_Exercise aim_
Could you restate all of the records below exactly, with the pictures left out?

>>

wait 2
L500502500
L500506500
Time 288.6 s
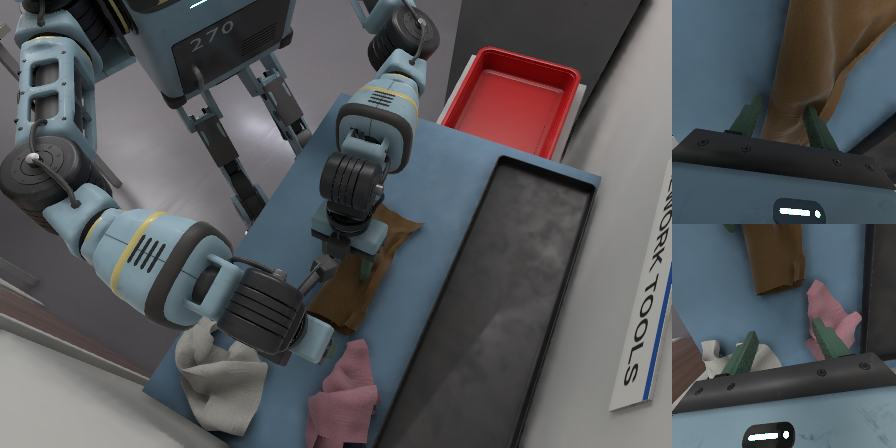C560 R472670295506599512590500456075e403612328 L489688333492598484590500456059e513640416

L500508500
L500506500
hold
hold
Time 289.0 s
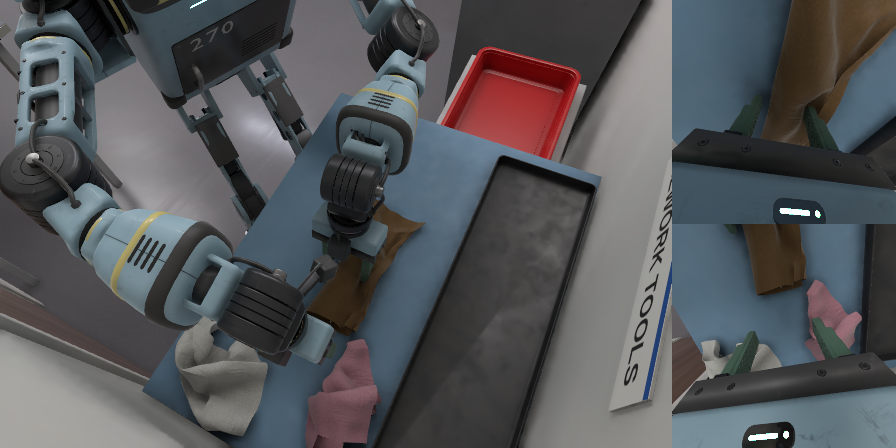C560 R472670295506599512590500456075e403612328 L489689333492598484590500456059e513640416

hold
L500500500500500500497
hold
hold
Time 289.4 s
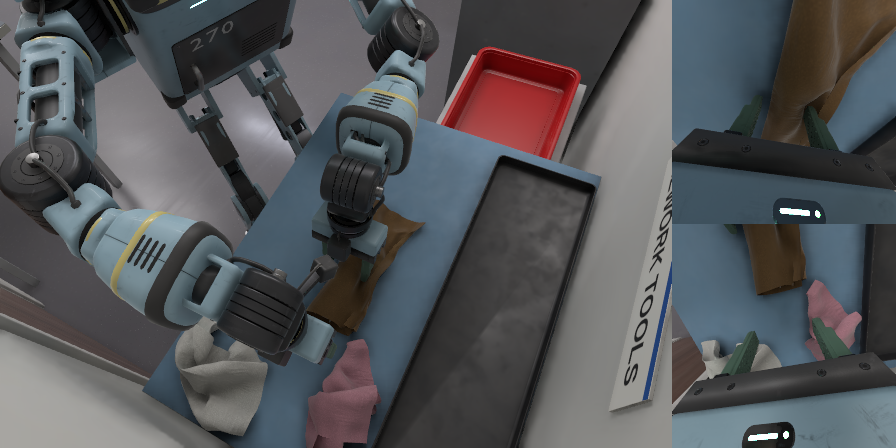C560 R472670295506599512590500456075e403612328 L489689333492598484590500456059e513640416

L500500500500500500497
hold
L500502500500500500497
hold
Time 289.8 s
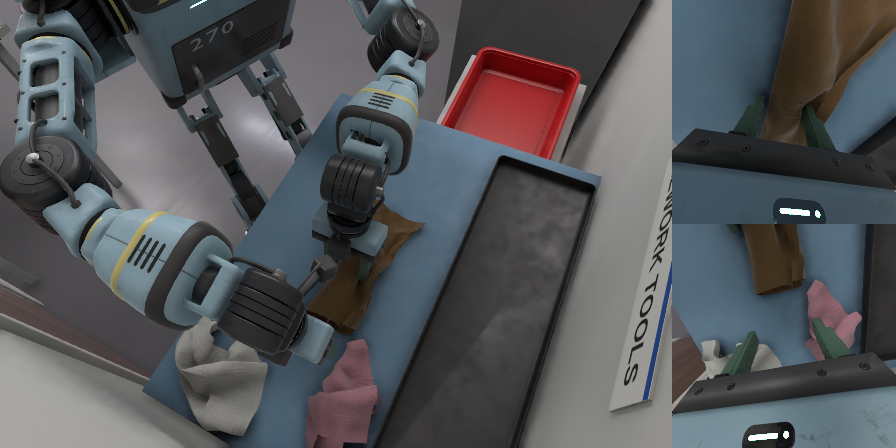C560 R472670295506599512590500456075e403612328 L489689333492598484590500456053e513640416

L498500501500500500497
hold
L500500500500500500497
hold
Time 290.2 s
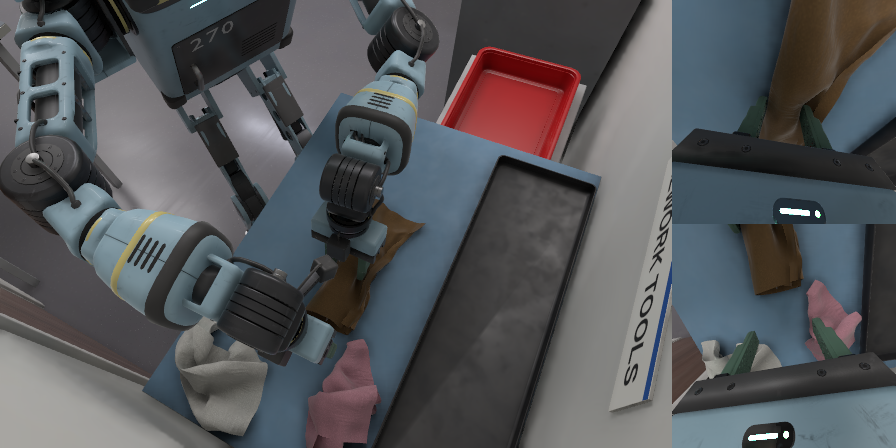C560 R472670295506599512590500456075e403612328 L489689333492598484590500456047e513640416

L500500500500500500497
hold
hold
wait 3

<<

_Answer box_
wait 2
L500502500
L500506500
Time 288.6 s
C560 R472670295506599512590500456075e403612328 L489688333492598484590500456059e513640416

L500508500
L500506500
hold
hold
Time 289.0 s
C560 R472670295506599512590500456075e403612328 L489689333492598484590500456059e513640416

hold
L500500500500500500497
hold
hold
Time 289.4 s
C560 R472670295506599512590500456075e403612328 L489689333492598484590500456059e513640416

L500500500500500500497
hold
L500502500500500500497
hold
Time 289.8 s
C560 R472670295506599512590500456075e403612328 L489689333492598484590500456053e513640416

L498500501500500500497
hold
L500500500500500500497
hold
Time 290.2 s
C560 R472670295506599512590500456075e403612328 L489689333492598484590500456047e513640416

L500500500500500500497
hold
hold
wait 3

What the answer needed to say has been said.